Tailoring genetic sequencing to individual patients could double the diagnostic rates of rare diseases, according to researchers from University College London.
The UK Department of Health announced the launch of the NHS Genomic Medicine Service in 2018, which allows patients with rare diseases to have their genetic code read, enabling improved rates of diagnosis.
Interpreting genetic data can be highly challenging and complex for certain people. Many people with rare diseases do not receive a molecular answer to the cause of their problems through genetic sequencing.
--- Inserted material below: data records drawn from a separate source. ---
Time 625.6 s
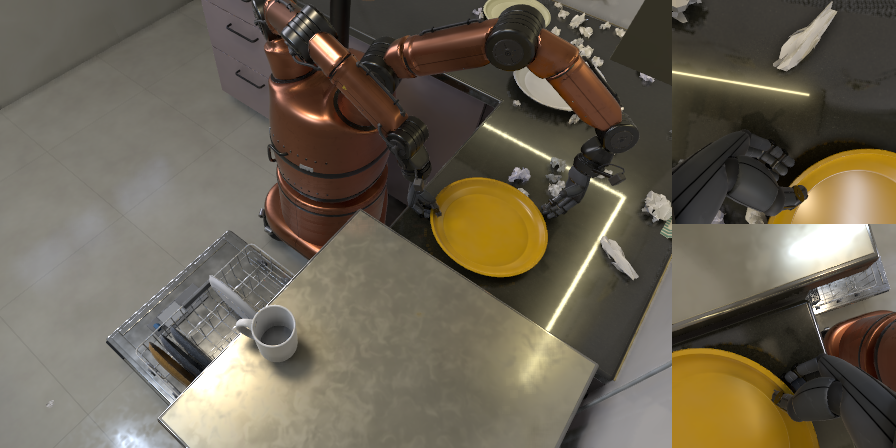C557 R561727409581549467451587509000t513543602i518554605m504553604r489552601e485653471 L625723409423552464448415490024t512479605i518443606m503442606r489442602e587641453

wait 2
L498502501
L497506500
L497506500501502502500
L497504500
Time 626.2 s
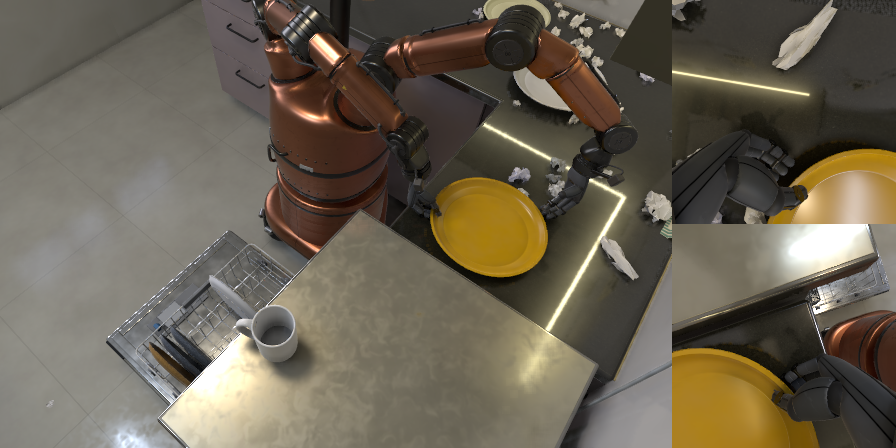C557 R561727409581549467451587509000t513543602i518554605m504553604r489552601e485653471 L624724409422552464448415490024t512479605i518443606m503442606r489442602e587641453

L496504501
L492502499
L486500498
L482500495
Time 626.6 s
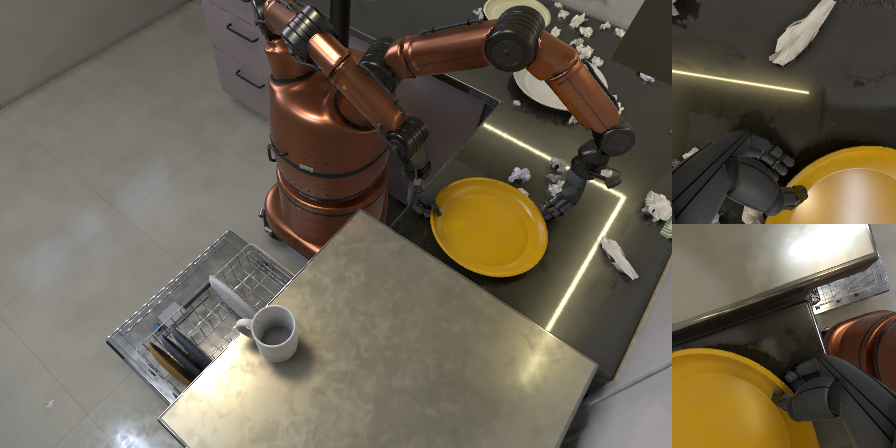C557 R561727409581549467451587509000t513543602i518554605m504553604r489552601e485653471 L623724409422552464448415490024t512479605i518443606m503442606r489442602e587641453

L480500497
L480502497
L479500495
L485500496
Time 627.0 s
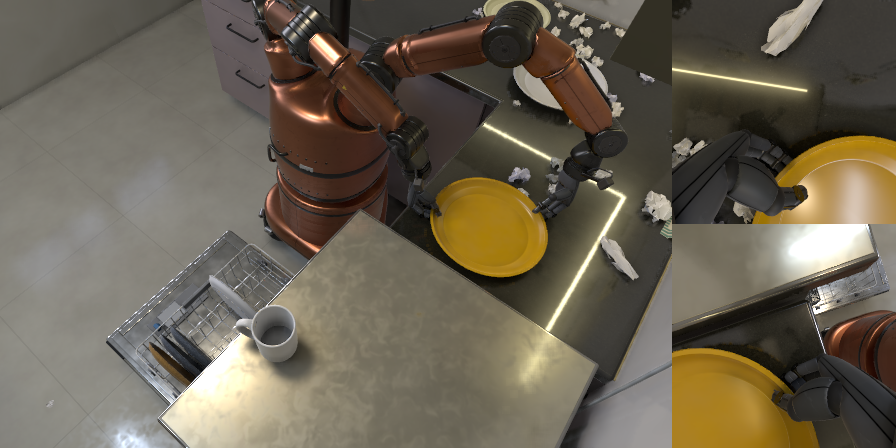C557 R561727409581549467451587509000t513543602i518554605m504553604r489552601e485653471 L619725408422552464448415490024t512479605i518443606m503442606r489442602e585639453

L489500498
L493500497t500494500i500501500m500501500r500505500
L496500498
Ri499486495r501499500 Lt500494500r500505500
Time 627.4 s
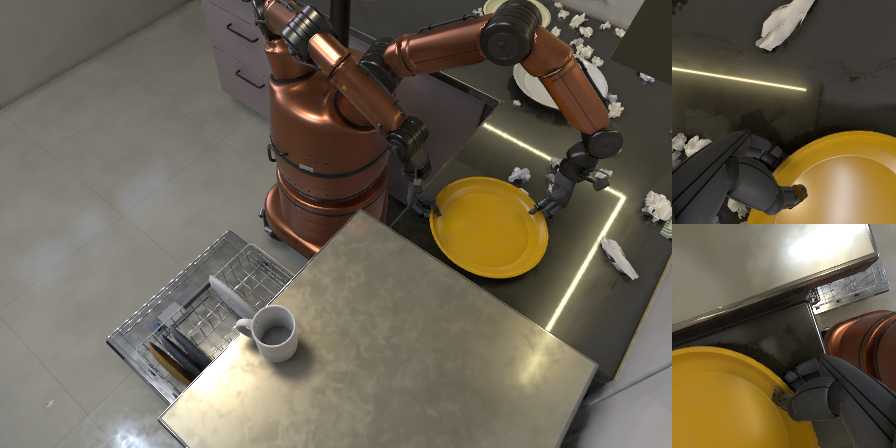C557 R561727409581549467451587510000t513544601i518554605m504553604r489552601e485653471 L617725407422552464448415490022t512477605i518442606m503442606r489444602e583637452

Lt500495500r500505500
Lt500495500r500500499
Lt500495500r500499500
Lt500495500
Researchers from the London Mitochondrial Centre at UCL Queen Square Institute of Neurology and UCL Great Ormond Street Institute of Child Health set out to improve the chances of diagnosing rare diseases through genetic sequencing.
The study was published in Nature Communications.
Rethinking approaches to genetic sequencing
The researchers tested how using a team of specialist doctors, bioinformaticians, and scientists could boost the efficacy of NHS diagnostic laboratories beyond the standard semi-automated meth of analysing data, which has typically been used.
The team re-evaluated undiagnosed cases to identify areas that might help direct further, more personalised analysis. The researchers applied additional bioinformatic approaches, using advanced computer technologies to identify genetic alterations in the DNA of patients. Finding these alterations could help clinicians find diseased that may be overlooked during routine testing.
A total of 102 undiagnosed patients were examined, each of whom was suspected of having a primary mitochondrial disease and had undergone genetic sequencing through the NHS’s 100,000 Genomes Project. This personalised approach increased the diagnostic rate from 16.7% to 31.4%. Genetic sequencing detected potentially dangerous variants in a further 3.9% of patients.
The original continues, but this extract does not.